Instance-Level Segmentation for Autonomous Driving with Deep Densely Connected MRFs (1512.06735v2)

Abstract: Our aim is to provide a pixel-wise instance-level labeling of a monocular image in the context of autonomous driving. We build on recent work [Zhang et al., ICCV15] that trained a convolutional neural net to predict instance labeling in local image patches, extracted exhaustively in a stride from an image. A simple Markov random field model using several heuristics was then proposed in [Zhang et al., ICCV15] to derive a globally consistent instance labeling of the image. In this paper, we formulate the global labeling problem with a novel densely connected Markov random field and show how to encode various intuitive potentials in a way that is amenable to efficient mean field inference [Kr\"ahenb\"uhl et al., NIPS11]. Our potentials encode the compatibility between the global labeling and the patch-level predictions, contrast-sensitive smoothness as well as the fact that separate regions form different instances. Our experiments on the challenging KITTI benchmark [Geiger et al., CVPR12] demonstrate that our method achieves a significant performance boost over the baseline [Zhang et al., ICCV15].

• The paper proposes fusing CNNs with densely connected Markov random fields for accurate pixel-wise instance-level segmentation in autonomous driving.
• It employs a densely connected MRF structure with efficient mean-field inference and specialized potentials to improve label propagation and global consistency.
• Experiments on the KITTI benchmark demonstrate significant performance gains, improving instance discernment in complex urban scenes vital for autonomous driving.

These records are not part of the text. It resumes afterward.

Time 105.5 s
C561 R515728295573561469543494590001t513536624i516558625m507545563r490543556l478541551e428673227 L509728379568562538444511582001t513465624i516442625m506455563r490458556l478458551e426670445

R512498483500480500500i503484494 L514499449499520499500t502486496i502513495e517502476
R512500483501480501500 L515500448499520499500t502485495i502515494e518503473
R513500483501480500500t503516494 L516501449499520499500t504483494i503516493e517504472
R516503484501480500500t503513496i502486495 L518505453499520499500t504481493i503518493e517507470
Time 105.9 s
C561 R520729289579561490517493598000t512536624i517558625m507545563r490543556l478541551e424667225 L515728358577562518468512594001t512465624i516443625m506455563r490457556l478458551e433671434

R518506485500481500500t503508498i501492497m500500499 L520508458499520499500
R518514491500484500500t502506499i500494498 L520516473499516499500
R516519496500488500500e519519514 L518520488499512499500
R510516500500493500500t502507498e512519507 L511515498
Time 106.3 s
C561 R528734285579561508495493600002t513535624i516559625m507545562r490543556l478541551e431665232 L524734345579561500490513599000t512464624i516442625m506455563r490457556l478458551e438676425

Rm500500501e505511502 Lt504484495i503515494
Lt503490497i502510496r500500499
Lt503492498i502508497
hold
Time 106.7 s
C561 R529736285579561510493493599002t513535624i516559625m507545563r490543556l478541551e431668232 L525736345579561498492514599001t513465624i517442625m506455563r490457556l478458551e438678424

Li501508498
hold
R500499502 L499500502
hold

Instance-Level Segmentation for Autonomous Driving with Deep Densely Connected MRFs

The paper "Instance-Level Segmentation for Autonomous Driving with Deep Densely Connected MRFs" introduces an approach to tackle the pixel-wise instance-level segmentation of monocular images within the context of autonomous driving. The authors employ a fusion of convolutional neural networks (CNNs) with densely connected Markov random fields (MRFs) to derive seamless and coherent instance-level segmentations from local predictions.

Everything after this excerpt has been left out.